Scripps researcher calls for better care of the deep blue sea
By Chris Palmer
The deep ocean is under attack by climatic and economic forces, and without proper stewardship, this important resource could be irreversibly damaged, warned Scripps Institution of Oceanography Distinguished Professor Lisa A. Levin. She delivered the message recently to a capacity audience at a Jeffrey B. Graham ‘Perspectives on Ocean Science’ lecture hosted by the Birch Aquarium.Levin’s talk, “A New Imperative for Deep-Ocean Stewardship,” detailed the ways in which changes in ocean temperature and chemistry, as well as growing economic opportunities, are placing new pressures on deep-ocean ecosystems.
Levin has conducted research of deep-ocean ecosystems on the margins of the Pacific, Indian and Atlantic Oceans in more than 30 oceanographic expeditions over the past 3 decades using ships, submersibles and remotely operated vehicles to collect samples and conduct experiments. “The deep ocean covers over half of the planet but most of it is less well known than the surface of the moon,” she said.

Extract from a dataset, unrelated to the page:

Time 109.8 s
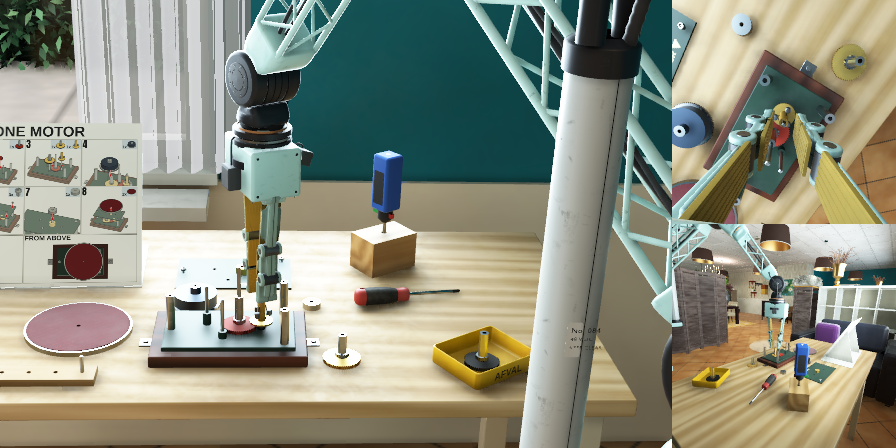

In addition to the enormous biodiversity it hosts, the deep ocean provides numerous benefits to humans and the planet as a whole. It is the source of many biological products utilized in industry and medicine. The sea floor is the habitat of bacteria and other microorganisms that are the basis of most marine food chains. The sea floor also performs the vital service of sequestering excess carbon dioxide from the Earth’s atmosphere.
Currently, said Levin, human activity is threatening the deep ocean on a variety of fronts. Climate change will likely increase the amount of carbon dioxide and methane gas in the ocean, leading to ocean acidification and deoxygenation. The result will be a loss of deep-water corals and disruption of all marine ecosystems.
Over the past 40 years, humans have greatly expanded the range of depths in which they fish. This practice is unsustainable due to the low reproductive rates and slow growth of the large fish at those depths. Humans have also increasingly been engaged in bottom trawling, which, according to Levin “leaves a barren wasteland and flat surfaces in its wake.”
Equally damaging in its impact is the mining of the ocean floor, which is starting to occur near the coastal regions of some developing countries. Operations in Namibia and Papua New Guinea will essentially vacuum the ocean floor for scraps of mineral resources, in a process that Levin compared to strip mining.
“There is a need for improved and coordinated stewardship of deep waters,” she said, pointing to the confusion created by the enormous diversity in the regulation of a wide variety of activities, such as fishing and mining, in the deep ocean amongst the more than 120 countries that claim coastal jurisdiction.
Even when regulations are clearly stated, “Enforcement in the deep sea is a major challenge due to lack of resources, though remote sensing technology is starting to help,” said Levin.
Levin ended her lecture with a quote by New York Times writer Verlyn Klinkenborg. “It is not how many species we discover. It is how to protect them once we found them, and how to keep from destroying the species we do not know before we have a chance to find them.”